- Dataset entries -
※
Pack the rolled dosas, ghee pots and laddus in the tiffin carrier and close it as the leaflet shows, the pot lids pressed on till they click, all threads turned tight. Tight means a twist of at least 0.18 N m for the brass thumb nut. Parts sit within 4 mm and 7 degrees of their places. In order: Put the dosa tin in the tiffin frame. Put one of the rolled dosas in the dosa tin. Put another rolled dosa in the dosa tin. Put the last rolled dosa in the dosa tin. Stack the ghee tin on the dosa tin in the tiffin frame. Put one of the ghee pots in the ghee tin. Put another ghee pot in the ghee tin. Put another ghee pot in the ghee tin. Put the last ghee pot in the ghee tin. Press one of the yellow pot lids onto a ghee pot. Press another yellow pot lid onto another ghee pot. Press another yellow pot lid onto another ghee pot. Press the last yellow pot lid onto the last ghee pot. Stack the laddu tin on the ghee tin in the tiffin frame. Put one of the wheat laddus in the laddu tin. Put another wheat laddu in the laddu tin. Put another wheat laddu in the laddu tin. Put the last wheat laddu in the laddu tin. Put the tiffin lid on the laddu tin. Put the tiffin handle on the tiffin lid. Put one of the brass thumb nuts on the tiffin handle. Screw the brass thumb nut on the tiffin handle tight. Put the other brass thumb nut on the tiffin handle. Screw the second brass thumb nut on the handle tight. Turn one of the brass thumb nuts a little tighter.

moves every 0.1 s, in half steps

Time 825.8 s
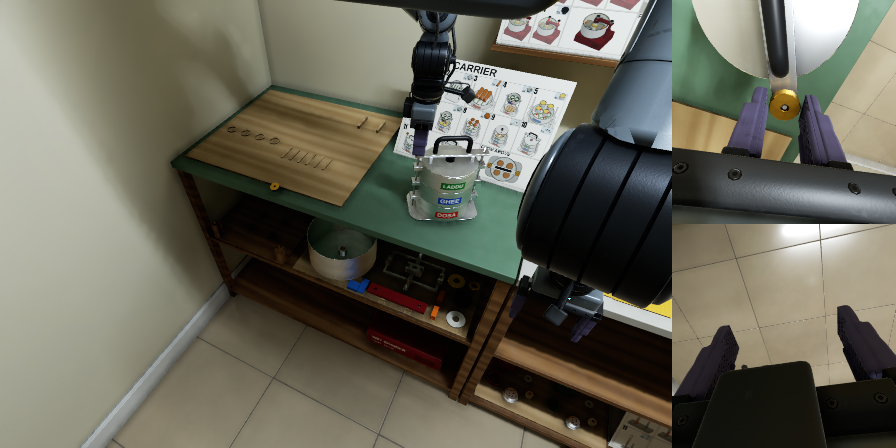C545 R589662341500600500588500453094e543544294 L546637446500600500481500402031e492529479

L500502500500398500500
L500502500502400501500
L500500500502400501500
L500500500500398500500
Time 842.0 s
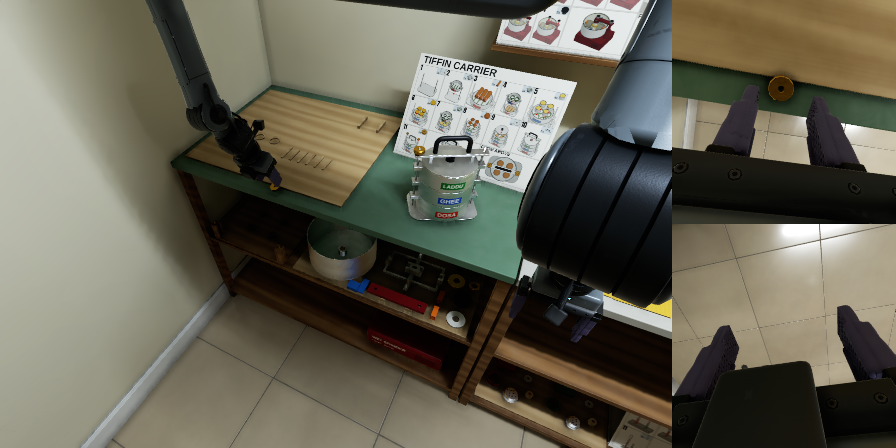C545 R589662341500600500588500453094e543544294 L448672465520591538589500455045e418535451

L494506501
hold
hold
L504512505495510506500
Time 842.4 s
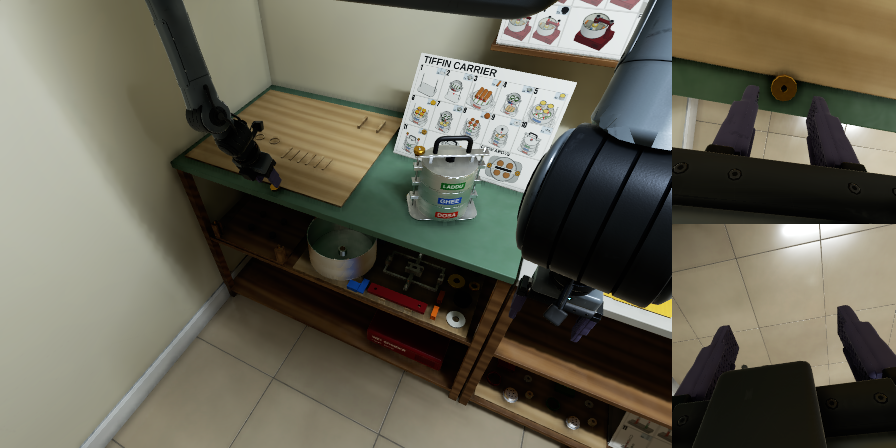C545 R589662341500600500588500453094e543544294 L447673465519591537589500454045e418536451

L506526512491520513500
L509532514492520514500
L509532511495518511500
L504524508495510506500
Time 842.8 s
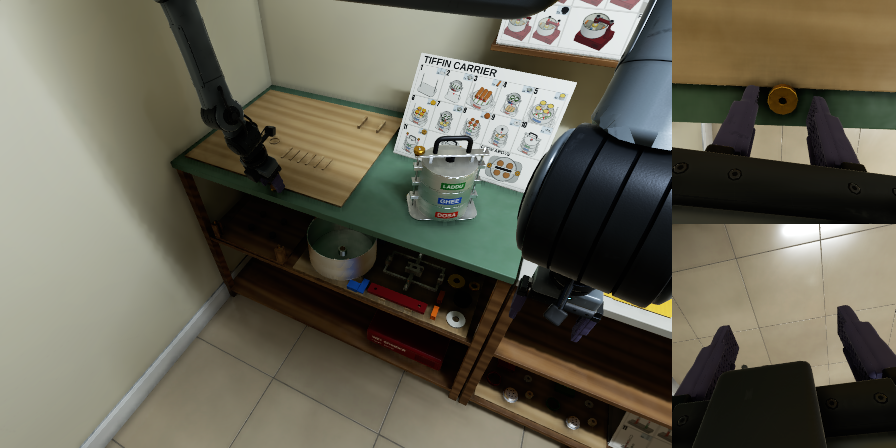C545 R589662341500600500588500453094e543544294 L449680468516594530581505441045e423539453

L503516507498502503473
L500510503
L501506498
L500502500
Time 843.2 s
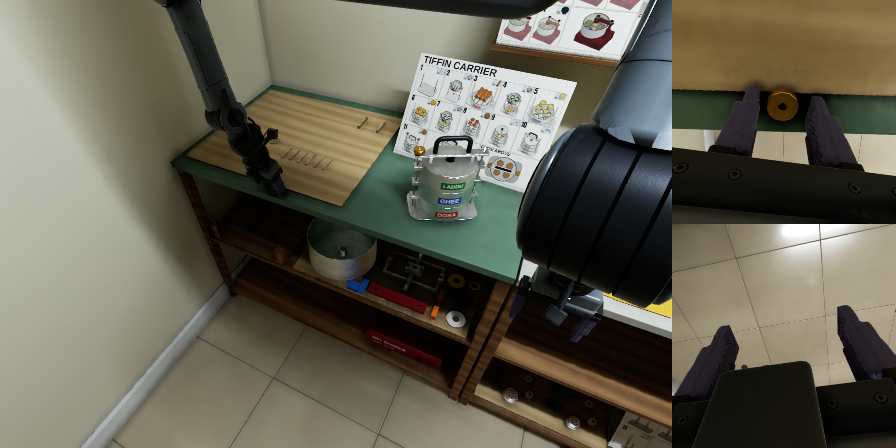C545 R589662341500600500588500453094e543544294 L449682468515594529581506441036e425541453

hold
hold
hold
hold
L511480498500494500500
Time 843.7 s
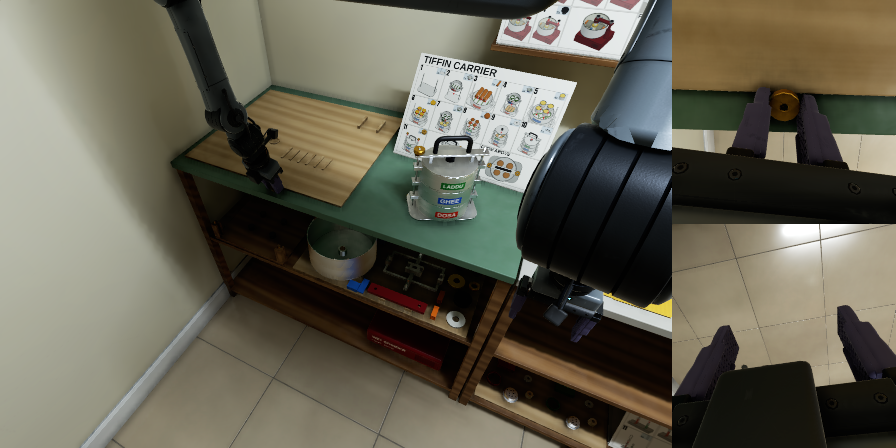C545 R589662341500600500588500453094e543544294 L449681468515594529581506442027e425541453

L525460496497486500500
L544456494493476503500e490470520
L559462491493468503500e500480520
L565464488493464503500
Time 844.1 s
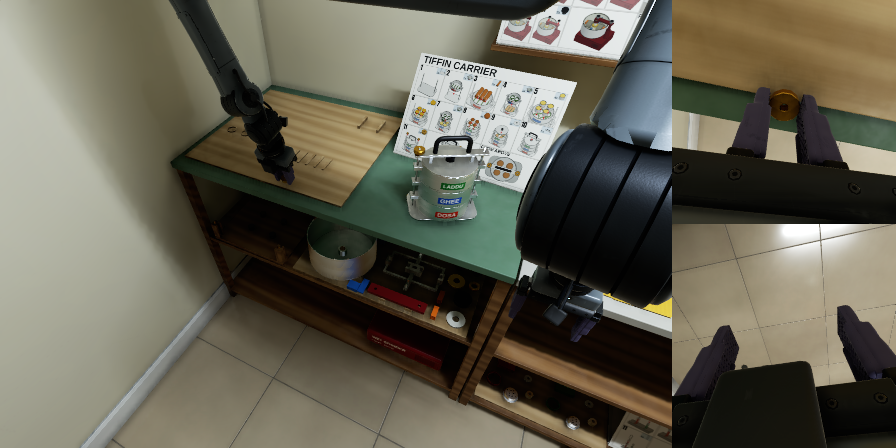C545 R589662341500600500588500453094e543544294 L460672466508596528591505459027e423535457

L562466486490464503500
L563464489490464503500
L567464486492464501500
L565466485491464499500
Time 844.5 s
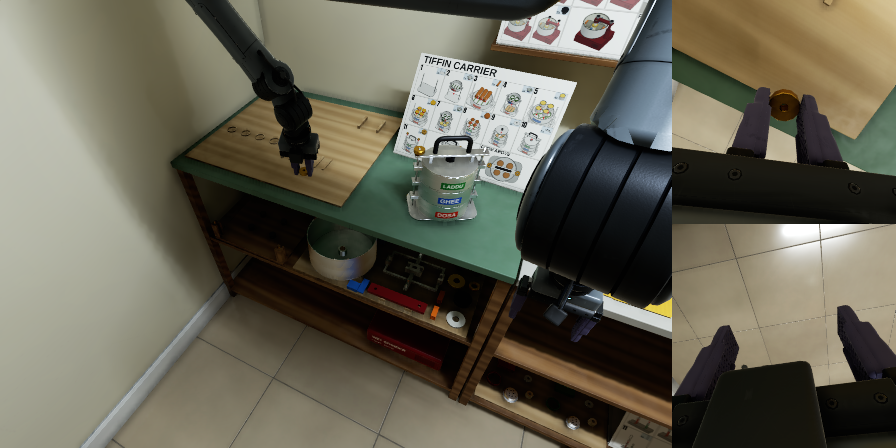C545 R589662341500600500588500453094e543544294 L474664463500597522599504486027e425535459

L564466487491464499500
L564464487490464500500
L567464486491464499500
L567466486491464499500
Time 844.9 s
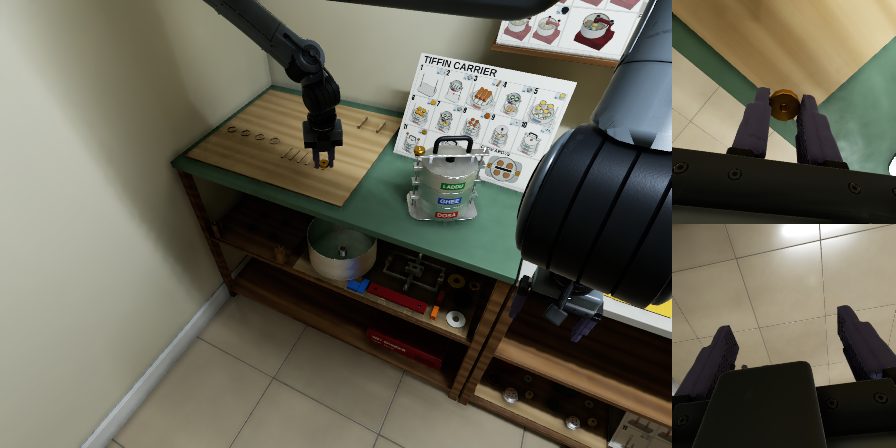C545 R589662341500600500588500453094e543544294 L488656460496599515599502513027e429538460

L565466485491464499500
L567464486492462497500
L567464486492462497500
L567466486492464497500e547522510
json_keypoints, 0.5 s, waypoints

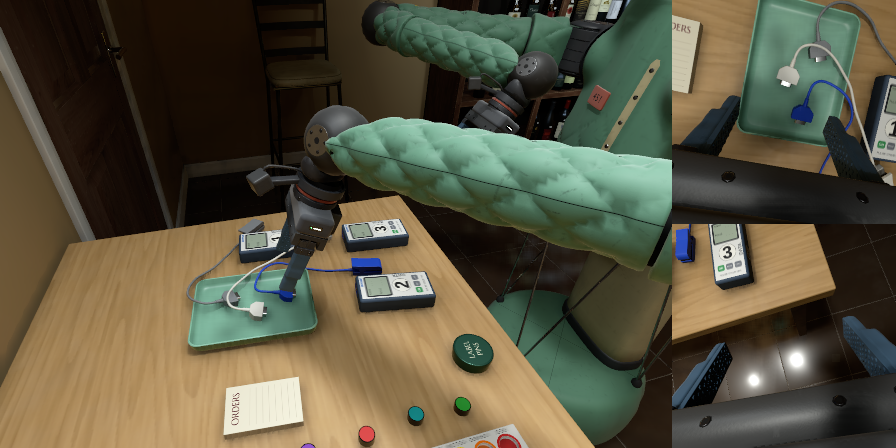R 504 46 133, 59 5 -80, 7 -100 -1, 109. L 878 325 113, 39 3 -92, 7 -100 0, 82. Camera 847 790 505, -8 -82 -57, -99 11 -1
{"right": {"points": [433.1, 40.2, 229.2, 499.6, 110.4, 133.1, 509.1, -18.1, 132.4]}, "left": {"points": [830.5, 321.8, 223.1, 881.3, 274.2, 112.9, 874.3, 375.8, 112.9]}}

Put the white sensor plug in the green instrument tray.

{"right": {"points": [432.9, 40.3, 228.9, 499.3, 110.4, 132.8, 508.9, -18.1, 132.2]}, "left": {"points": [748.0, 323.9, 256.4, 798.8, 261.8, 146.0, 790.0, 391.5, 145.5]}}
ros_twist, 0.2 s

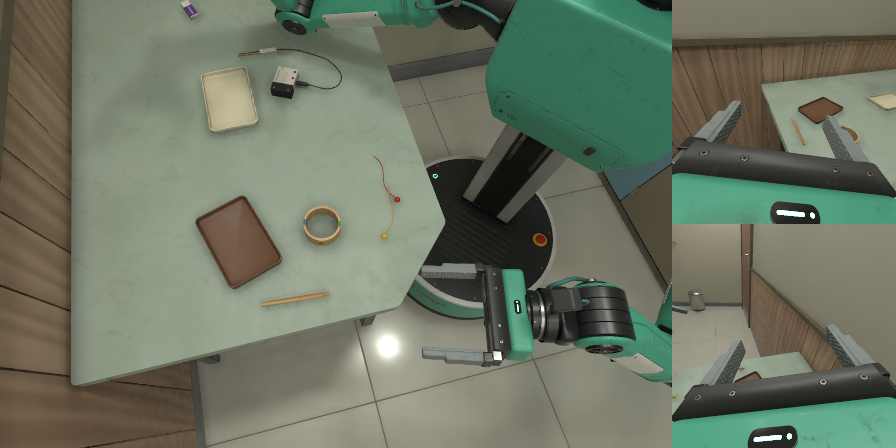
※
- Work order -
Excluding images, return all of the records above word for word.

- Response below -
Pack the rolled dosas, ghee pots and laddus in the tiffin carrier and close it as the leaflet shows, the pot lids pressed on till they click, all threads turned tight. Tight means a twist of at least 0.18 N m for the brass thumb nut. Parts sit within 4 mm and 7 degrees of their places. In order: Put the dosa tin in the tiffin frame. Put one of the rolled dosas in the dosa tin. Put another rolled dosa in the dosa tin. Put the last rolled dosa in the dosa tin. Stack the ghee tin on the dosa tin in the tiffin frame. Put one of the ghee pots in the ghee tin. Put another ghee pot in the ghee tin. Put another ghee pot in the ghee tin. Put the last ghee pot in the ghee tin. Press one of the yellow pot lids onto a ghee pot. Press another yellow pot lid onto another ghee pot. Press another yellow pot lid onto another ghee pot. Press the last yellow pot lid onto the last ghee pot. Stack the laddu tin on the ghee tin in the tiffin frame. Put one of the wheat laddus in the laddu tin. Put another wheat laddu in the laddu tin. Put another wheat laddu in the laddu tin. Put the last wheat laddu in the laddu tin. Put the tiffin lid on the laddu tin. Put the tiffin handle on the tiffin lid. Put one of the brass thumb nuts on the tiffin handle. Screw the brass thumb nut on the tiffin handle tight. Put the other brass thumb nut on the tiffin handle. Screw the second brass thumb nut on the handle tight. Turn one of the brass thumb nuts a little tighter.

moves every 0.1 s, in half steps

Time 825.8 s
C545 R589662341500600500588500453094e543544294 L546637446500600500481500402031e492529479

L500502500500398500500
L500502500502400501500
L500500500502400501500
L500500500500398500500
Time 842.0 s
C545 R589662341500600500588500453094e543544294 L448672465520591538589500455045e418535451

L494506501
hold
hold
L504512505495510506500
Time 842.4 s
C545 R589662341500600500588500453094e543544294 L447673465519591537589500454045e418536451

L506526512491520513500
L509532514492520514500
L509532511495518511500
L504524508495510506500
Time 842.8 s
C545 R589662341500600500588500453094e543544294 L449680468516594530581505441045e423539453

L503516507498502503473
L500510503
L501506498
L500502500
Time 843.2 s
C545 R589662341500600500588500453094e543544294 L449682468515594529581506441036e425541453

hold
hold
hold
hold
L511480498500494500500
Time 843.7 s
C545 R589662341500600500588500453094e543544294 L449681468515594529581506442027e425541453

L525460496497486500500
L544456494493476503500e490470520
L559462491493468503500e500480520
L565464488493464503500
Time 844.1 s
C545 R589662341500600500588500453094e543544294 L460672466508596528591505459027e423535457

L562466486490464503500
L563464489490464503500
L567464486492464501500
L565466485491464499500
Time 844.5 s
C545 R589662341500600500588500453094e543544294 L474664463500597522599504486027e425535459

L564466487491464499500
L564464487490464500500
L567464486491464499500
L567466486491464499500
Time 844.9 s
C545 R589662341500600500588500453094e543544294 L488656460496599515599502513027e429538460

L565466485491464499500
L567464486492462497500
L567464486492462497500
L567466486492464497500e547522510
json_keypoints, 0.5 s, waypoints

R 504 46 133, 59 5 -80, 7 -100 -1, 109. L 878 325 113, 39 3 -92, 7 -100 0, 82. Camera 847 790 505, -8 -82 -57, -99 11 -1
{"right": {"points": [433.1, 40.2, 229.2, 499.6, 110.4, 133.1, 509.1, -18.1, 132.4]}, "left": {"points": [830.5, 321.8, 223.1, 881.3, 274.2, 112.9, 874.3, 375.8, 112.9]}}

Put the white sensor plug in the green instrument tray.

{"right": {"points": [432.9, 40.3, 228.9, 499.3, 110.4, 132.8, 508.9, -18.1, 132.2]}, "left": {"points": [748.0, 323.9, 256.4, 798.8, 261.8, 146.0, 790.0, 391.5, 145.5]}}
ros_twist, 0.2 s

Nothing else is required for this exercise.